What is Chain-of-Thought (CoT) prompting

Chain-of-Thought (CoT) prompting involves guiding the model to articulate a step-by-step reasoning process when answering a question or solving a problem. Instead of providing a direct answer, the model is encouraged to “think out loud,” detailing the intermediate steps that lead to the final conclusion.

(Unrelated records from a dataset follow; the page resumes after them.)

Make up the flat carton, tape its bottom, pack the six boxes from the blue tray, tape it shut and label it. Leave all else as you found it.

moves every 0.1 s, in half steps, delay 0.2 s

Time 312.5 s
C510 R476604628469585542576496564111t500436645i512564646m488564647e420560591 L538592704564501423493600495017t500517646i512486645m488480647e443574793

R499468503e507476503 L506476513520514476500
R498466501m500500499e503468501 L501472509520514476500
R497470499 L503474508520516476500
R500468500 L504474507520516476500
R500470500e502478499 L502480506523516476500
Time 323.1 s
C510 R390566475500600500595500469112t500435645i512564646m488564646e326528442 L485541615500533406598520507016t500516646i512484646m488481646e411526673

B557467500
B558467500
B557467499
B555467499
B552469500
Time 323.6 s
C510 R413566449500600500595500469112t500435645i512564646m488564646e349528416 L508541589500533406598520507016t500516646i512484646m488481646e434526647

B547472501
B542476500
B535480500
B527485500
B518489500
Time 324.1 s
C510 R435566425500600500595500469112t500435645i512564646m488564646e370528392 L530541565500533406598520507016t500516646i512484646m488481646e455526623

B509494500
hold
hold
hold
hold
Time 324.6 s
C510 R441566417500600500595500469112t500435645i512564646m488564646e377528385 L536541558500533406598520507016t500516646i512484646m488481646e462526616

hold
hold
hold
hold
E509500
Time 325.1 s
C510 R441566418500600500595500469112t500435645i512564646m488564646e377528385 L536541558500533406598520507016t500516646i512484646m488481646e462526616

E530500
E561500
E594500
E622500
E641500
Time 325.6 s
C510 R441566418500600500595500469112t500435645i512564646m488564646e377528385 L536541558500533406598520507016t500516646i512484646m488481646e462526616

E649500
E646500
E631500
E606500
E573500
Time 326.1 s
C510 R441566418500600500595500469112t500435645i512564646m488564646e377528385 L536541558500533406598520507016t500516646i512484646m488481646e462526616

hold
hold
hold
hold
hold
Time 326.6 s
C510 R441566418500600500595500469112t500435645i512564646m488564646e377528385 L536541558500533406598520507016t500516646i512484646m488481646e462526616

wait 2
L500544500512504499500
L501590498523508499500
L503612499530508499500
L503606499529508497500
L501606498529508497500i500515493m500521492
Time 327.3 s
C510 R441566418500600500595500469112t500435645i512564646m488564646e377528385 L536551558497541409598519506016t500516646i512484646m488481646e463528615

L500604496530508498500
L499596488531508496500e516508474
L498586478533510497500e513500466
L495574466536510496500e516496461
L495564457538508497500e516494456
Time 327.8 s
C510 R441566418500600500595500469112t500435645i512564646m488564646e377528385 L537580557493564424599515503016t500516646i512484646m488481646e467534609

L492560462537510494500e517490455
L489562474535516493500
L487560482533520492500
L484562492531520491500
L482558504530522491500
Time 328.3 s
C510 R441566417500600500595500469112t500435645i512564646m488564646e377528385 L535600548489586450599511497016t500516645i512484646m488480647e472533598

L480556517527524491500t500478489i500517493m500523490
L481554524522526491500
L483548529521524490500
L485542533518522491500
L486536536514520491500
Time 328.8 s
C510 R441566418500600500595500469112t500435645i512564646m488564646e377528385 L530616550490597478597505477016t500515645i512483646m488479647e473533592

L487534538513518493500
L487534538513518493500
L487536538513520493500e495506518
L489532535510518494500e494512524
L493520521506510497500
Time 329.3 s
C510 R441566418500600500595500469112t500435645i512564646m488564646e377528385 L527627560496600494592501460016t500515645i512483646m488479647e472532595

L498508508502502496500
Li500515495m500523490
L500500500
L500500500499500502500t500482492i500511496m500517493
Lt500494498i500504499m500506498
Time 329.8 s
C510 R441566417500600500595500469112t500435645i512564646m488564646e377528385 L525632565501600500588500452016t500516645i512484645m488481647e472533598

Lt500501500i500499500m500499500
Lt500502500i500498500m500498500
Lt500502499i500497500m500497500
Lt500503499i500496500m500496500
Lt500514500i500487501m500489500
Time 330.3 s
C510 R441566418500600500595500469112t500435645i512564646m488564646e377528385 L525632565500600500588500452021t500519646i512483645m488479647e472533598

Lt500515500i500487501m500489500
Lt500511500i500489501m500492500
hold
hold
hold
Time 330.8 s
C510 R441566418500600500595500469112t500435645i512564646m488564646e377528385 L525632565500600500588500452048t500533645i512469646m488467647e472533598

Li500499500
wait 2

How to implement Chain-of-Thought prompting

  1. Instruct the model to show its work. Explicitly ask the model to provide step-by-step reasoning.
  2. Provide examples with reasoning steps. Demonstrate the desired approach by including examples that show the reasoning process.
  3. Use prompts that encourage explanation. Incorporate phrases that prompt the model to elaborate.
  4. Leverage few-shot learning with chain-of-thought. Combine CoT prompting with few-shot learning by providing examples that include reasoning steps.

Examples

Why use Chain-of-Thought prompting

  • Improves reasoning accuracy: Helps the model handle complex queries by breaking them down into manageable steps.
  • Enhances transparency: Provides insight into how the model arrives at an answer, which can be valuable for verification and trust.
  • Facilitates error detection: Easier to identify and correct mistakes in the reasoning process.
  • Encourages detailed responses: Generates richer and more informative outputs.

Tips for effective Chain-of-Thought prompting

  • Be explicit and direct in your request.
  • Provide examples to demonstrate the process.
  • Use open-ended questions to encourage elaboration.
  • Maintain clarity and focus to avoid ambiguity.
  • Limit the scope for complex topics.